There is no magic formula for collecting museum objects, but it takes a certain kind of person to do the job. Collecting curators like to listen to stories, are willing to ask strangers for precious objects, and are doggedly persistent. One of our most effective tools for collecting was reading the newspaper. David read a story in The New York Times about a window washer named Jan Demczur. Trapped between floors on an elevator in the North Tower, Jan used his squeegee to pry open the door and cut through numerous layers of sheet rock and flee to safety. After numerous phone calls, David found Jan and convinced him to donate his uniform and dust covered squeegee.

We called upon old contacts to find opportunities to collect. Curator Jennifer Jones worked with the 311th Quartermaster Company Mortuary Affairs. In one of the most disturbing moments of the collecting initiative, Jennifer, Bill, and I spent an afternoon in a dark, claustrophobic 19th century stable at Fort Myer sorting through the contents of red bio-hazard bags looking for icons of the attack. This was not like any collecting trip I had ever experienced.

One of the longest-lasting efforts was the quest for artifacts from Flight 93. After several years of discussions with company representatives and a myriad of attorneys, we finally gained access to the wreckage of the plane.
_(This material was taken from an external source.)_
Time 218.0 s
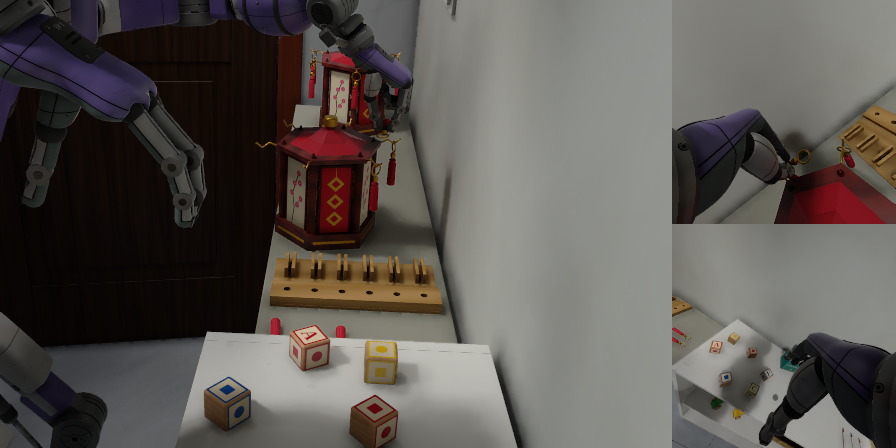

When we arrived at the small airport where the material was stored, we found the airplane wreckage was in 20' long ocean-going shipping containers. When the doors were opened we saw the debris was in amazingly small pieces. David worked the front of the piles while I climbed into the container, wriggling over the top of the pile, trying not to get cut by the sharp fragments of fuselage. In the near dark I looked for artifacts with a flashlight and fought back fears about what I might accidentally encounter. The wreckage smelled of jet fuel, moldy cloth, and other strange odors. This was not an assignment for anyone afraid of the dark. At the end of day, reeking of sweat and airplane wreckage, we threw away our work clothes before flying home.
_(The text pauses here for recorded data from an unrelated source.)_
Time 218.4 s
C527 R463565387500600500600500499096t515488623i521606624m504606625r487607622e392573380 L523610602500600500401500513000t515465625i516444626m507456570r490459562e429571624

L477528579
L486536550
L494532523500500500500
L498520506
Collecting often requires archival research. Bill and I spent many days going through thousands of photos maintained by the FBI. From crime scene images to haunting photos shot by participants who did not survive, the pictures put a human face on the September 11 attacks. Viewing the images made the experience far more personal. What I most desperately try to forget are things I saw in the photographs.

We were very driven yet remained respectful. We never directly contacted the relatives of someone killed—we always went through intermediaries so families could easily refuse our requests. Many of our conversations with participants and donors were hours long and often included a lot of crying—us included. It is difficult dealing with death and frankly none of us were prepared for the task. At times each one of us was ready to throw in the towel but the support and pressure of the others kept us going.

Like soldiers and their war stories, curators don't often talk about the experience of collecting. I am proud of our efforts collecting artifacts related to September 11. It is an important piece of history and should be preserved.